What is it Like Experiencing Dementia?
This series of statements is a manifesto for my book, Dementia With Dignity. It explains what it is like experiencing dementia. It’s important that you keep in mind that dementia is a condition, not a disease—one that is progressive and that cannot currently be cured with medications. Take some time to consider each of the statements below and think about what a person is experiencing as their dementia progresses. Keep in mind that their actions and words reflect their feelings, not a diagnosis that they may have been given. And when a person is losing cognitive skills that they’ve relied upon all of their life, they will be upset and frustrated.
#1 “Let me off the hook.”
No, I can’t remember that. No, I don’t know who that person is. No, I cannot figure out how to do that. Please, for the benefit of my self-worth, stop being surprised when I cannot recall something or understand something. It is not rational to think that I will remember when I’m losing my memory skills. It’s even more nonsensical to think that I can understand your explanations when I’m losing my rational thinking skills. I will continue to remember less and continue to understand less. It hurts me when you repeatedly test me and show me that I’m failing.

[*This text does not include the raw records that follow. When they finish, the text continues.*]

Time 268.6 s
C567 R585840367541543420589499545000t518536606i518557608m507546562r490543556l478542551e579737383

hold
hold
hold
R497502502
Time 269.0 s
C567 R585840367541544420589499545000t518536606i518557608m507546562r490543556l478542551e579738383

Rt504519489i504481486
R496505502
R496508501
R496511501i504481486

And please, please stop trying to teach me things. I am losing the ability to learn new things. I won’t ever get better at remembering, or at reasoning, or at following a list of instructions. Don’t quiz me. I need you to partner with me, not correct and instruct me. I need you to accept my diminishing skills and help me cope.
“See me. I’m not gone yet.”
I am me. I’m still myself. I may be losing my memory and memories, but I am still experiencing life and am fully able to enjoy the present moment. Please understand that not being able to recall something or report it doesn’t mean the experience didn’t happen. Even if I don’t remember what we said and did this morning, it doesn’t mean I didn’t experience it with you, and that that experience will not affect my mood going forward—it will. I was just as fully there as you were—maybe more so—and I am fully here in this moment, too. But only you can make it beautiful for me.

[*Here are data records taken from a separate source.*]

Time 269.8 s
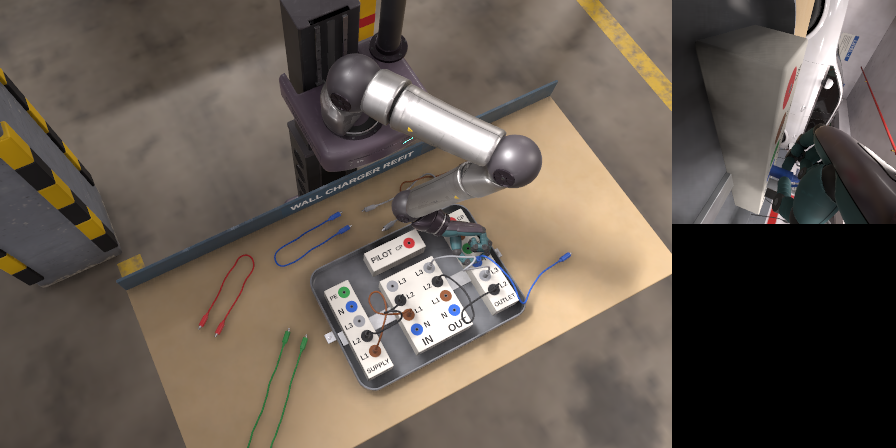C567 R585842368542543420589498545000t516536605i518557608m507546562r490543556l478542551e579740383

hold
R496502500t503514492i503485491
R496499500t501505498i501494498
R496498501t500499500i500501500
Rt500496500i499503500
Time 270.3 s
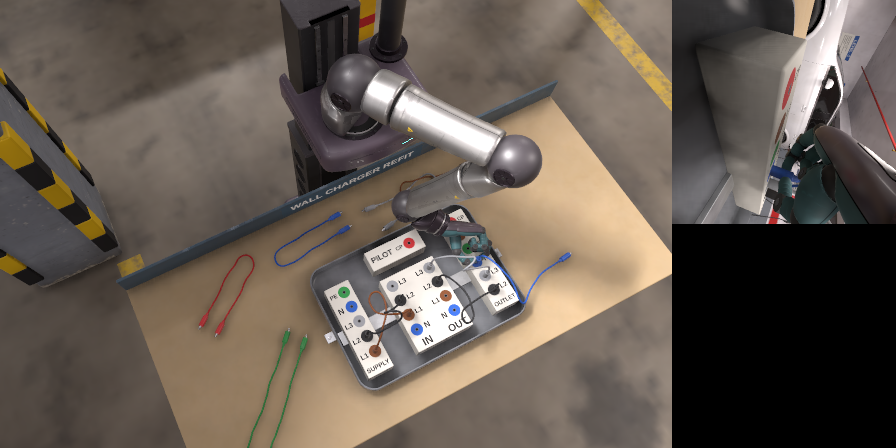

#3: “Help me, don’t prevent me.”
We have two sets of thinking skills and I’m only losing the secondary set. I’m losing rational thought but I am not losing intuitive thought. Please understand the difference between the two. Rational thought is all about manipulating facts. It helps us organize information, check off lists, see cause and effect, evaluate, compare, and come to decisions. You’re right. I’m becoming less able to do those things. I need your help with those tasks.

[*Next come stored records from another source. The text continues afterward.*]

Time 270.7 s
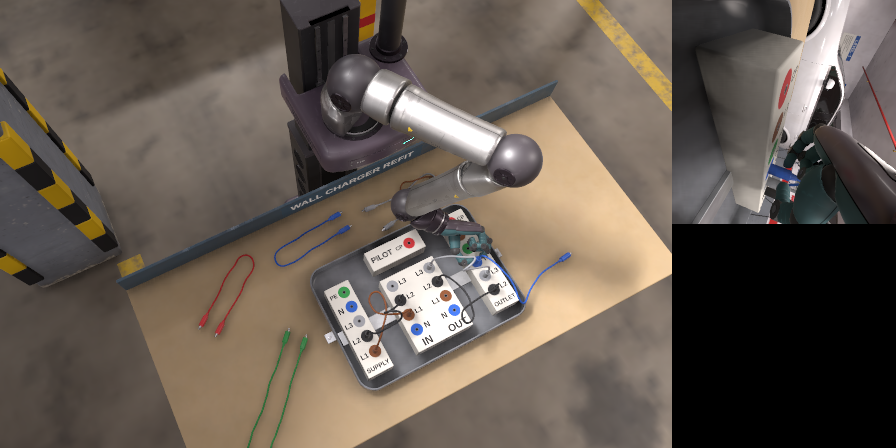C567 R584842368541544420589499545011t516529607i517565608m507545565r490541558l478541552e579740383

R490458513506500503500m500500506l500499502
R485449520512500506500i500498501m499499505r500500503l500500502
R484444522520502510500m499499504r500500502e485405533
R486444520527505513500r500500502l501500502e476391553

But I am not losing my intuitive thought processes. My ability to read your expressions and body language is heightened and has actually improved. I know how you feel and I know how I feel, even if I can’t think of the right word to express it. I can enjoy beauty in all its forms. I can hear, see, touch, feel touch, taste and smell. Please help me explore all the beauty this world has to offer. I want to experience it with you. Don’t isolate me or lock me away in hopes of keeping me safe. I need beauty and companionship more than ever.
4: “Show me the good.”
I have no defenses when you bring me sorrow. I cannot recall or analyze why you might be sad, nor reason you or myself out of it. I can only experience what you bring me. When you are irritated with me, I cannot use cause and effect to understand why. I can only reflect it back to you. When you are overcome with worry, I cannot form a plan to help you or lighten your load like I used to (I wish that I could, but I cannot). All I can do is absorb your negativity and amplify it. I am like a sponge to your moods.
So please bring me the good things in life—your love, your laughter, your companionship. I will reflect it back to you twofold. That I can do.
5: “Join me in the intuitive world.”
It’s wonderful over here! You wouldn’t believe how much joy there can be! I am living in the present moment. I have mastered effortlessly (because I have no option) what people spend decades using mindfulness to achieve. I am here, in the now, fully, with no distractions from thoughts about the past or future. Come join me. You will find beauty in every direction too, if you’ll just slow down and look, really look, and be, here beside me. I feel everything so deeply, so clearly—now that I am without rational thought or memory to distract me.
Come join me—even if only for a minute or two. I would be so happy to enjoy it with you.